Four coins are tossed. What is the probability of getting more tails than heads and getting at least two heads?
The sample space consists of 24=16 outcomes.
A. more tails than heads:
1. exactly three tails:
TTTH TTHT THTT HTTT
2. exactly four tails:
TTTT
So calculate the probability.
You can try in a similar way to solve the second part.
To find the probability of getting more tails than heads and getting at least two heads when four coins are tossed, we can use the concept of counting favorable outcomes over the total number of possible outcomes.

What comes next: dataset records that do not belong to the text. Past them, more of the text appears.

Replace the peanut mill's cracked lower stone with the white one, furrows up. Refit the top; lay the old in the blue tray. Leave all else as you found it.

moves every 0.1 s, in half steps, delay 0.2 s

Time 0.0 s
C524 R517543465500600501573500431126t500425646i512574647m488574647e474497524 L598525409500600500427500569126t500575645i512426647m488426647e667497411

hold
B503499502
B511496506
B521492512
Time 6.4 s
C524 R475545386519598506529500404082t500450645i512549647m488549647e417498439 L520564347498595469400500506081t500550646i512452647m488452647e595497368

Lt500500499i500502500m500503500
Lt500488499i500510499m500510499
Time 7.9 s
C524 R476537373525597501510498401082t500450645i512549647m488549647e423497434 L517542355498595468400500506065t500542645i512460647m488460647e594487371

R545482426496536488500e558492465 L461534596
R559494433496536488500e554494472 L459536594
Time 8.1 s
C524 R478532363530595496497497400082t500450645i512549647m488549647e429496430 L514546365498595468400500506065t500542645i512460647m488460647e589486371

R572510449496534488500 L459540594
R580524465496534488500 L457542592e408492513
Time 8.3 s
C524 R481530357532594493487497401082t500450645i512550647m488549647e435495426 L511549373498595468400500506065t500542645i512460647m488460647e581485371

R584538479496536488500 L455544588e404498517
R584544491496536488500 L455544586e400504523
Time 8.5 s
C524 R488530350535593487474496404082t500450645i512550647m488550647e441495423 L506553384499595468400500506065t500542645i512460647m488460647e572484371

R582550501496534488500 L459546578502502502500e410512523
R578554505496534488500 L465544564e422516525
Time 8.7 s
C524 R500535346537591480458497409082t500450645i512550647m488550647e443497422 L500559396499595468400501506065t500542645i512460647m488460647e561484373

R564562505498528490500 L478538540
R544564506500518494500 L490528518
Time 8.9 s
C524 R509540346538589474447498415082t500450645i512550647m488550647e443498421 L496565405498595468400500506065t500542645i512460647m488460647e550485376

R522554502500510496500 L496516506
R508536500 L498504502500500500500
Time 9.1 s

Step 1: Count the favorable outcomes:
In this case, we want to get more tails than heads and at least two heads. Let's break it down into cases:
Case 1: Three tails and one head:
The possible outcomes for this case are TTHH, THTH, and THTT. So, there are three favorable outcomes in this case.
Case 2: Four tails:
The only possible outcome for this case is TTTT, which is one favorable outcome.
Hence, we have a total of four favorable outcomes.
Step 2: Count the total number of possible outcomes:
When tossing four coins, each coin has two possible outcomes (heads or tails). Therefore, the total number of possible outcomes is 2^4, which is 16.
Step 3: Calculate the probability:
The probability is calculated by dividing the favorable outcomes by the total number of possible outcomes. In this case, the probability is 4 favorable outcomes divided by 16 total outcomes, which simplifies to 1/4 or 0.25.
Therefore, the probability of getting more tails than heads and getting at least two heads when four coins are tossed is 0.25 or 1/4.